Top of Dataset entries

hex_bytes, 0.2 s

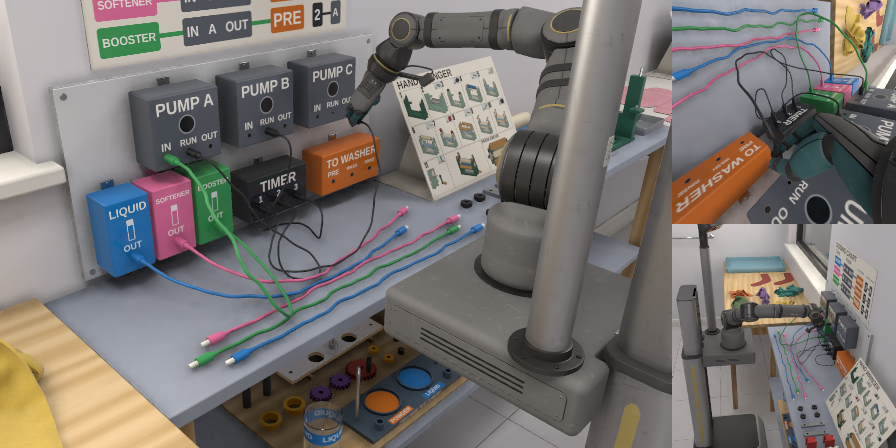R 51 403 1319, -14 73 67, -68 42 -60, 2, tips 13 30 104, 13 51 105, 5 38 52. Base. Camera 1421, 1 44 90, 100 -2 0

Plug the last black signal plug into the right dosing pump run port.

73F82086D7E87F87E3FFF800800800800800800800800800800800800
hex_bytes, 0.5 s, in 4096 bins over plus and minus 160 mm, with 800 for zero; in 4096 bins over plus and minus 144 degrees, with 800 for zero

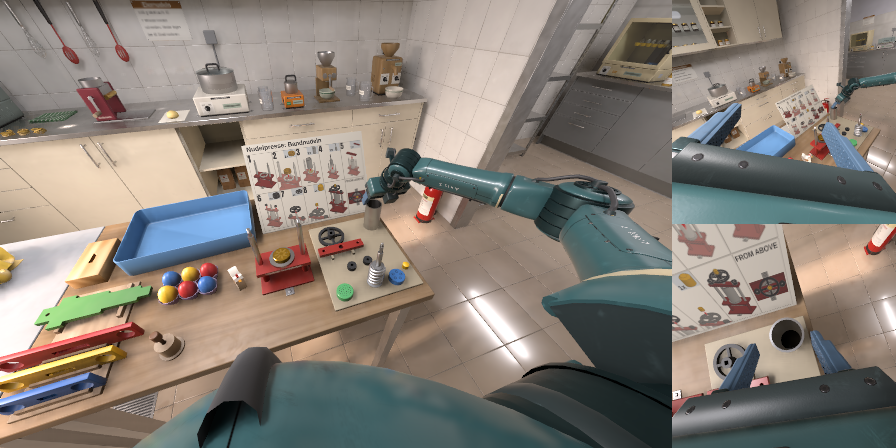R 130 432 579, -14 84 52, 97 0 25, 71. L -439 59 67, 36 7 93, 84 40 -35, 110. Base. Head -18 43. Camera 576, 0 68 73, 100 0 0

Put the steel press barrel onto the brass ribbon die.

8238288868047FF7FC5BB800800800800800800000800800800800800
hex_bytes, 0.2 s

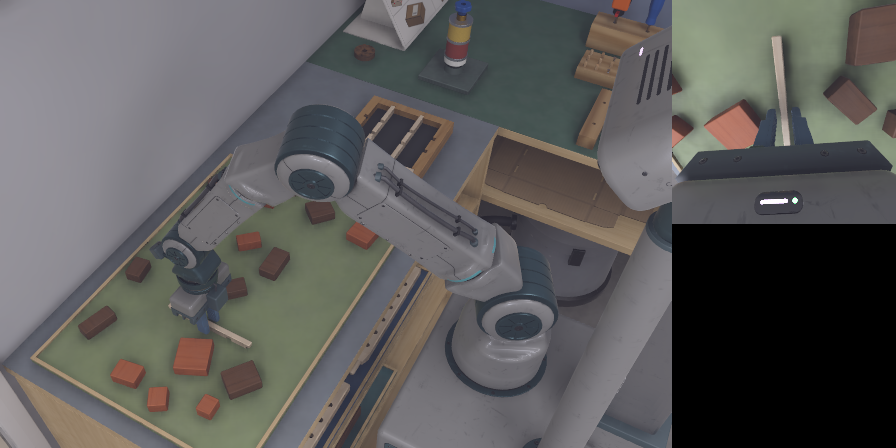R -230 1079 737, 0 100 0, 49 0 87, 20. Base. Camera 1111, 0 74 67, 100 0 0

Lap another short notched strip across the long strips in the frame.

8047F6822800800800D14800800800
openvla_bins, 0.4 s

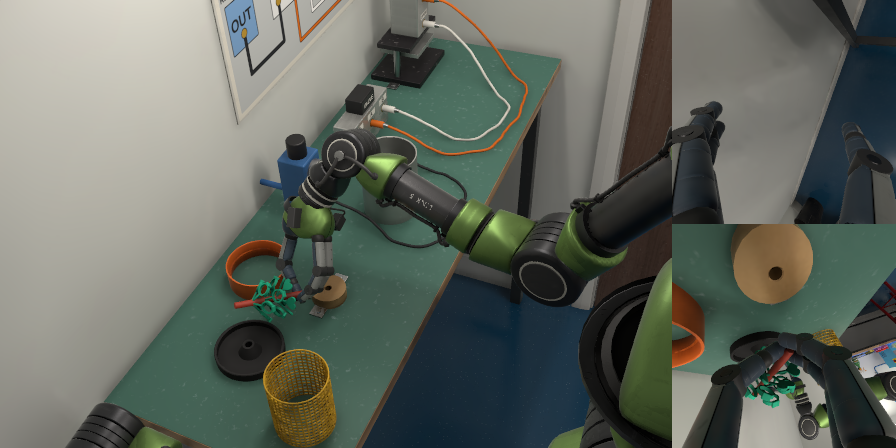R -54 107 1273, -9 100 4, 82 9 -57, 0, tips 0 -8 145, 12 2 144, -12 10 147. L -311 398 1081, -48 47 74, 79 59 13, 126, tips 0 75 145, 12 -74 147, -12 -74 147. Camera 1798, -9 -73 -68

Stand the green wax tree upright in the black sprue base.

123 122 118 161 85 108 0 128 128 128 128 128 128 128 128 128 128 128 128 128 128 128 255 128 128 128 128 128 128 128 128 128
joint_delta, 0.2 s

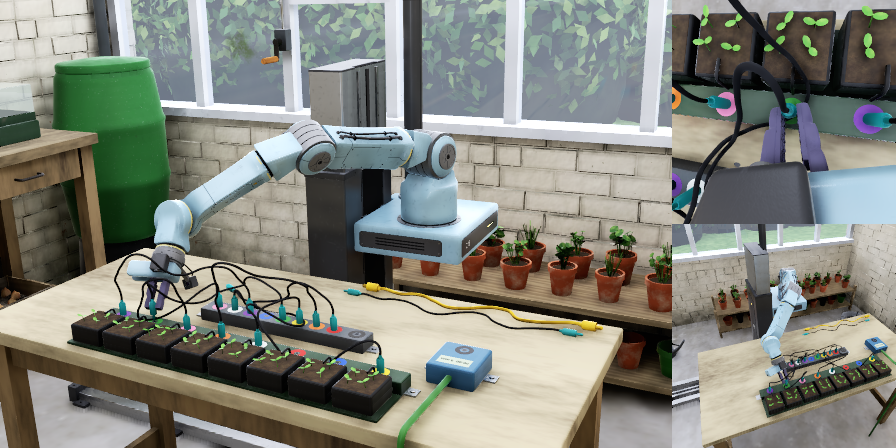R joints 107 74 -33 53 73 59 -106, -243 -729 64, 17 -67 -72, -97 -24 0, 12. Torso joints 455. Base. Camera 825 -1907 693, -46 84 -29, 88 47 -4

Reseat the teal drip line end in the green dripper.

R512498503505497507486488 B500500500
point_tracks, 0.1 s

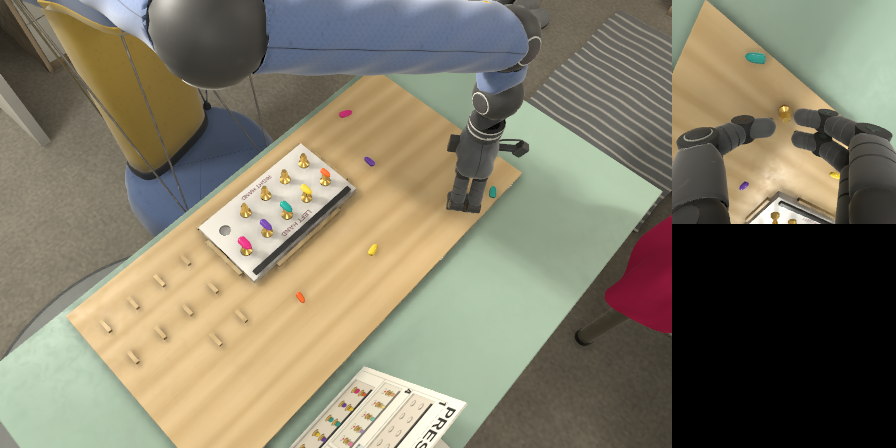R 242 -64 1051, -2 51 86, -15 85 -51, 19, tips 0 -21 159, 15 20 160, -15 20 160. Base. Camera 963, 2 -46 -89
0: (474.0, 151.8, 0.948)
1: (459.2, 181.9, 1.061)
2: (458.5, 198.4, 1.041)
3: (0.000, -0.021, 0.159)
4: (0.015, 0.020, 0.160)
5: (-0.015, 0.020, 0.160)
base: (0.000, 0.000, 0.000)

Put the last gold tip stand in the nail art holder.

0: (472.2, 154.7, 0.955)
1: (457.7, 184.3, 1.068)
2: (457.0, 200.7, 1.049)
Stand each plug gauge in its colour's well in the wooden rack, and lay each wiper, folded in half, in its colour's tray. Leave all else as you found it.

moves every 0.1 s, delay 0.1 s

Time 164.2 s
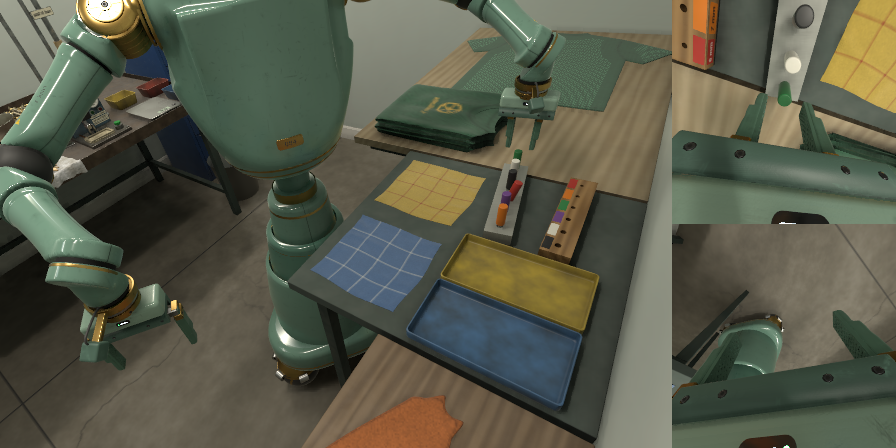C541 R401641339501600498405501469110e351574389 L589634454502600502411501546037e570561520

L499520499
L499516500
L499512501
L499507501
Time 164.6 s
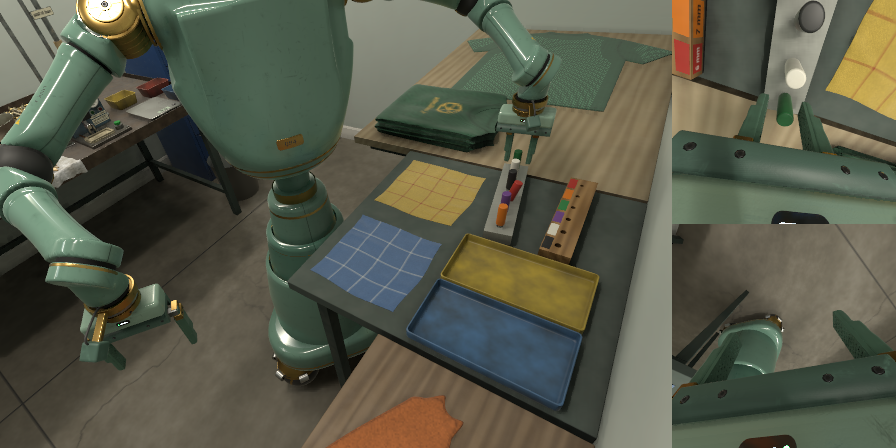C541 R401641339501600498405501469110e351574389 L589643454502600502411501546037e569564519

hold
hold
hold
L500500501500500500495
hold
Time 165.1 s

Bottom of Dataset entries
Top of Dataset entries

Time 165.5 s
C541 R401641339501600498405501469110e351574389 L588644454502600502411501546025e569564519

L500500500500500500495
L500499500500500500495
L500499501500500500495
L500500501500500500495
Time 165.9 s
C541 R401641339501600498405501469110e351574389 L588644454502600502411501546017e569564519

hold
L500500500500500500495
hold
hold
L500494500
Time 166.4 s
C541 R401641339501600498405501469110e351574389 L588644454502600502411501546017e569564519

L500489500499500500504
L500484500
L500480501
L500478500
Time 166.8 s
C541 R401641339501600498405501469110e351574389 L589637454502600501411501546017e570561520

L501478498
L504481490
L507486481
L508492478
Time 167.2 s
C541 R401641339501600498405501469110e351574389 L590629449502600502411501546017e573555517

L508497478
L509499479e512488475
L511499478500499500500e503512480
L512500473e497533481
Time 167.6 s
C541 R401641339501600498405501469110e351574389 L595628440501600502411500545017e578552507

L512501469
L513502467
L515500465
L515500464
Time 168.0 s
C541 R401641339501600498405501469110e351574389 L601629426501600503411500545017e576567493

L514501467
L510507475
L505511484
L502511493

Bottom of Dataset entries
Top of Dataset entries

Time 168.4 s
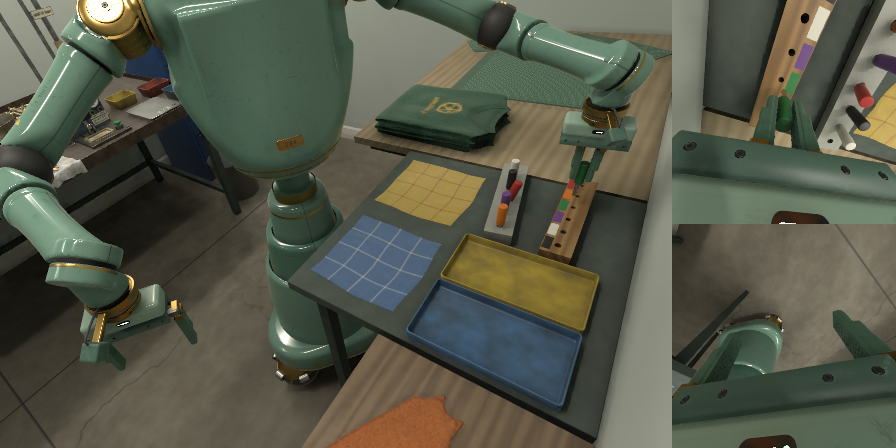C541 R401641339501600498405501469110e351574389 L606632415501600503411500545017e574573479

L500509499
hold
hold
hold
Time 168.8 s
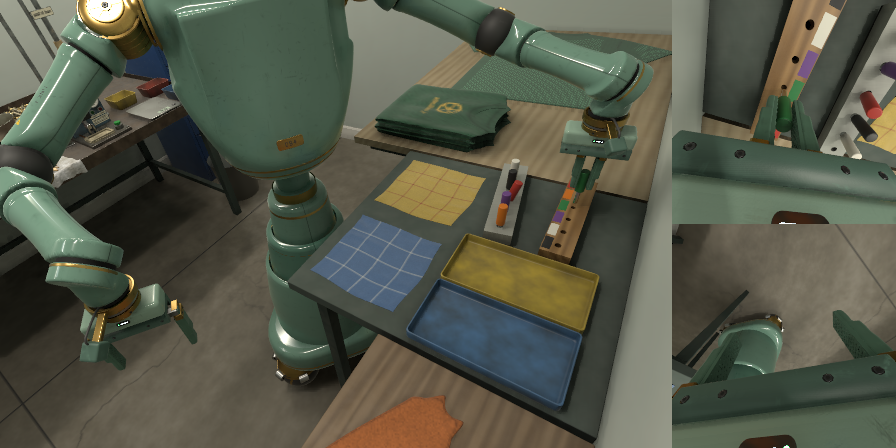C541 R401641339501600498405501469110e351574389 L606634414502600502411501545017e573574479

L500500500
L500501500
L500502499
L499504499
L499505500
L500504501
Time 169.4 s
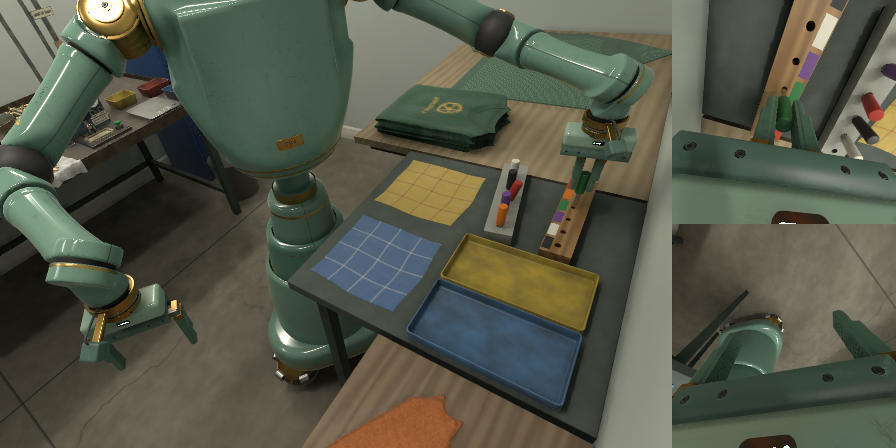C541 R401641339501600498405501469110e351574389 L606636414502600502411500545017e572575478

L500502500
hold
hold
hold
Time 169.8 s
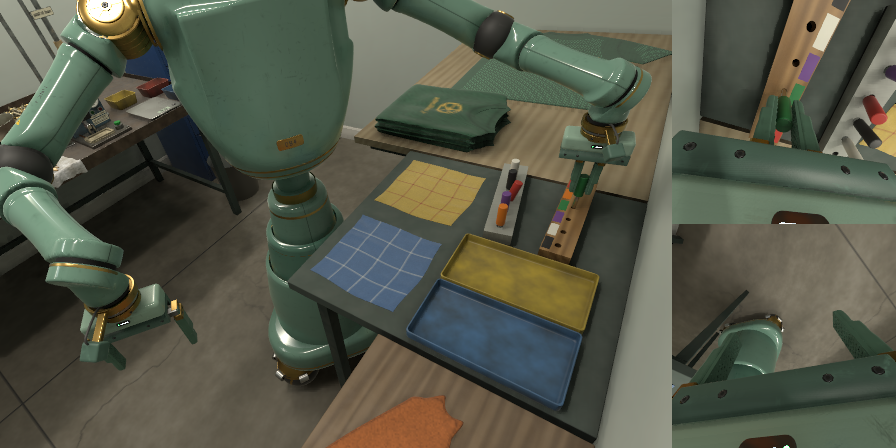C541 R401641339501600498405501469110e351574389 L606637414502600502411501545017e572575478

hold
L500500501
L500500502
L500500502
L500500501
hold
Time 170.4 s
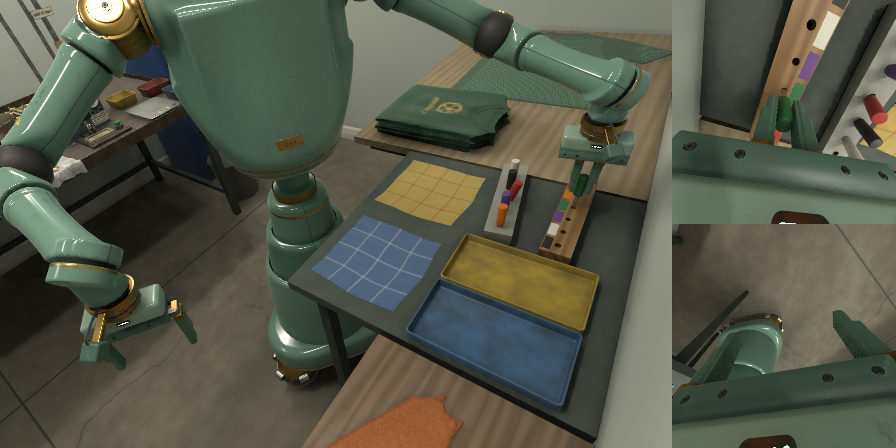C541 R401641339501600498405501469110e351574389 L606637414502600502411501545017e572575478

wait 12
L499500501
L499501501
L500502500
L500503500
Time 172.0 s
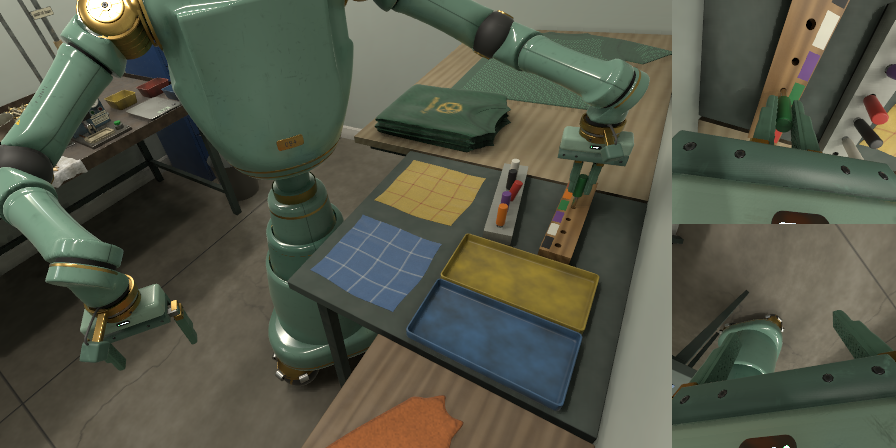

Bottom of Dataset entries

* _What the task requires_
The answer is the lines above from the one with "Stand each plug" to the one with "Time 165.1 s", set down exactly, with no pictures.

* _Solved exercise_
Stand each plug gauge in its colour's well in the wooden rack, and lay each wiper, folded in half, in its colour's tray. Leave all else as you found it.

moves every 0.1 s, delay 0.1 s

Time 164.2 s
C541 R401641339501600498405501469110e351574389 L589634454502600502411501546037e570561520

L499520499
L499516500
L499512501
L499507501
Time 164.6 s
C541 R401641339501600498405501469110e351574389 L589643454502600502411501546037e569564519

hold
hold
hold
L500500501500500500495
hold
Time 165.1 s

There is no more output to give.